John S. Bibby B.S.c. (born 1935) is a British geologist. He was a member of the British Antarctic Survey which undertook four major geological surveys in the James Ross Island Group in 1958 and 1959. The first survey took 69 days in June–August 1958, and served as a reconnaissance of Bald Head, Botany Bay and the west coast of James Ross Island. The party of three hauled their own sledge but were supported and supplied by dog sledge. In September and October 1958 a further 52-day journey was undertaken, this time by dog sledge (which proved considerably more convenient). On this journey a plane table survey on a scale of 1:10,000 was carried out south-west of Brandy Bay, and on 1:20,000 over the Hidden Lake and Tumbledown Cliffs area.

During April 1959 a third journey was undertaken using a new overland route via Mondor Glacier and Mount Cardinall to View Point and then to Church Point area. The return journey was over the sea ice. The survey of the peninsula near Camp Hill was completed and a base map on a scale of 1:10,000 was made by plane-table methods.

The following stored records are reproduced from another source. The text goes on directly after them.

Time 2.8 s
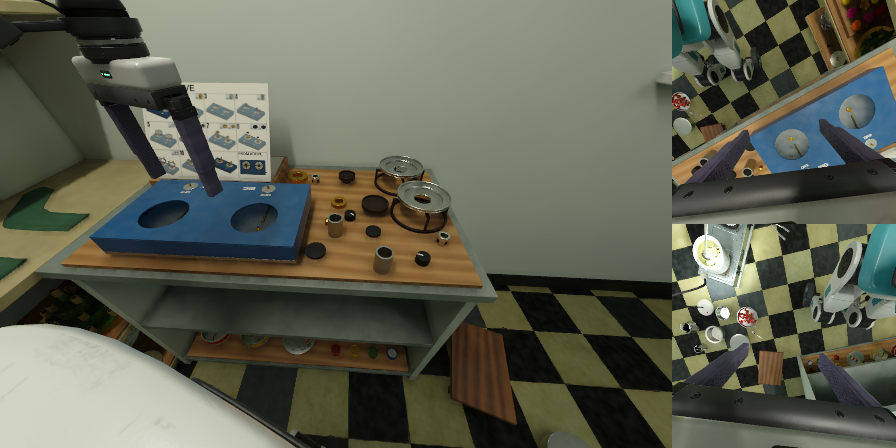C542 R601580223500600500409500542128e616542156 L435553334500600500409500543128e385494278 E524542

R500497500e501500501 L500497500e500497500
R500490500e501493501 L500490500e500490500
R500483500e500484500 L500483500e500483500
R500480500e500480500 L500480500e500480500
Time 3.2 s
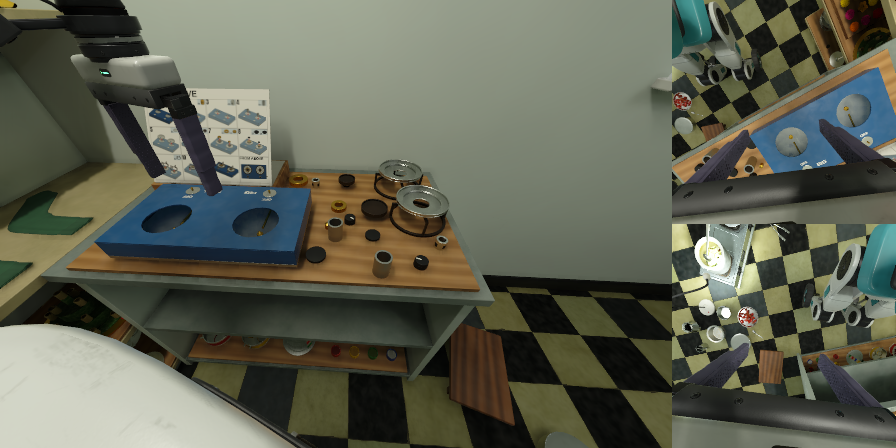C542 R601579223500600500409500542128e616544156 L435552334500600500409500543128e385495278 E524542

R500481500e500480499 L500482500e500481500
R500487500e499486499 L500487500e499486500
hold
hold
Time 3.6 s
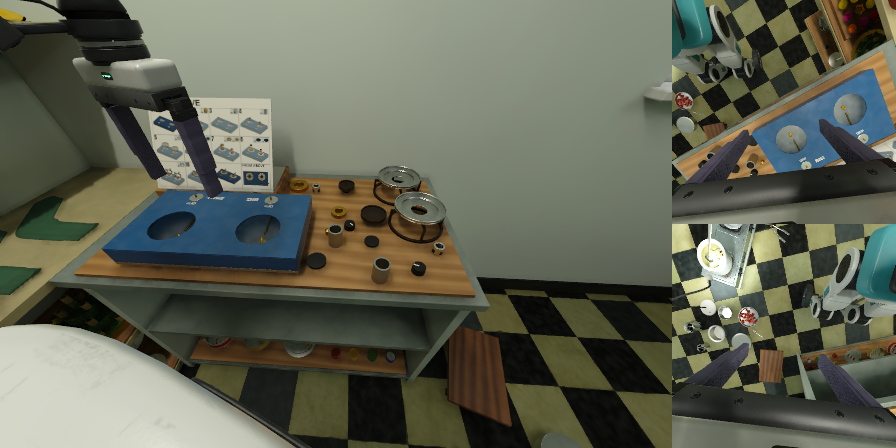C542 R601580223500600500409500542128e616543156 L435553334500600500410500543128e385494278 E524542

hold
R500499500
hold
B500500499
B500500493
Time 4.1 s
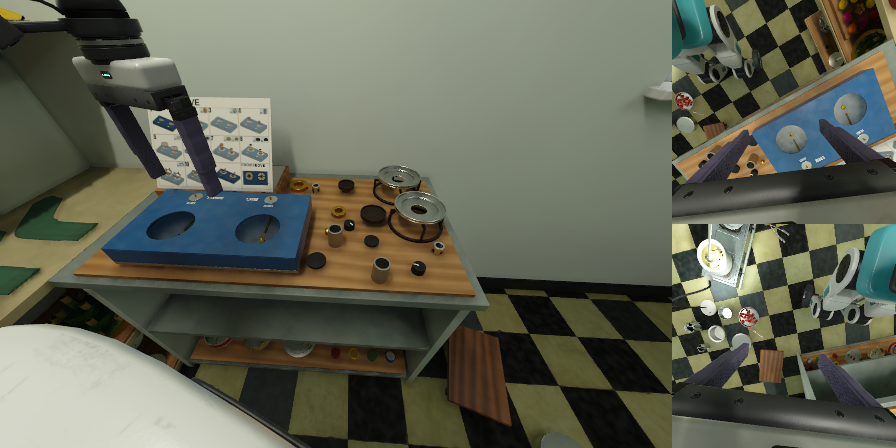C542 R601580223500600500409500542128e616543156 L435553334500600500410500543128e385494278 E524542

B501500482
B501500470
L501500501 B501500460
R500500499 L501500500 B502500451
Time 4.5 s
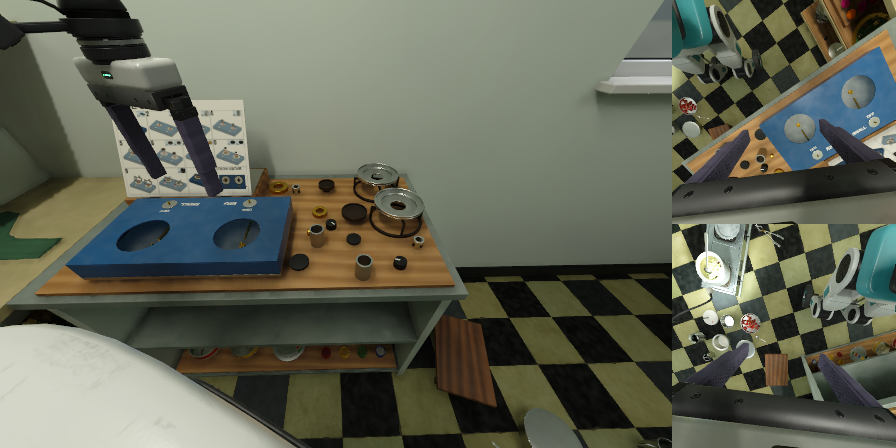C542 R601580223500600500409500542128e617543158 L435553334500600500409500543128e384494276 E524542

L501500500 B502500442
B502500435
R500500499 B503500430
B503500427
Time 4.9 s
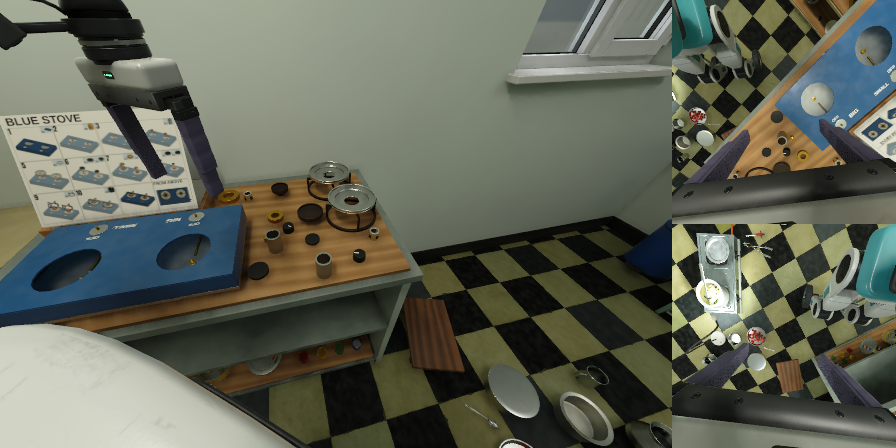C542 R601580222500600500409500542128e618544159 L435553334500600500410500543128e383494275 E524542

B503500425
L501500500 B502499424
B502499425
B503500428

The last survey, from July to November 1959, took 120 days. Mapping the north-west James Ross Island was completed, the Cretaceous outcrops in the south-east of James Ross Island and on Snow Hill Island were visited, and the previously unknown fossiliferous sediments at Cape Lamb provided valuable evidence in determining the relationships between ammonite faunas. Plane table maps were constructed of Bald Head (1:10,000) and an area between Lachman Crags and Bibby Point (1:20,000).

Bibby Point, a steep rocky point at the northeast corner of Brandy Bay, was named after John S. Bibby by the United Kingdom Antarctic Place-Names Committee (UK-APC).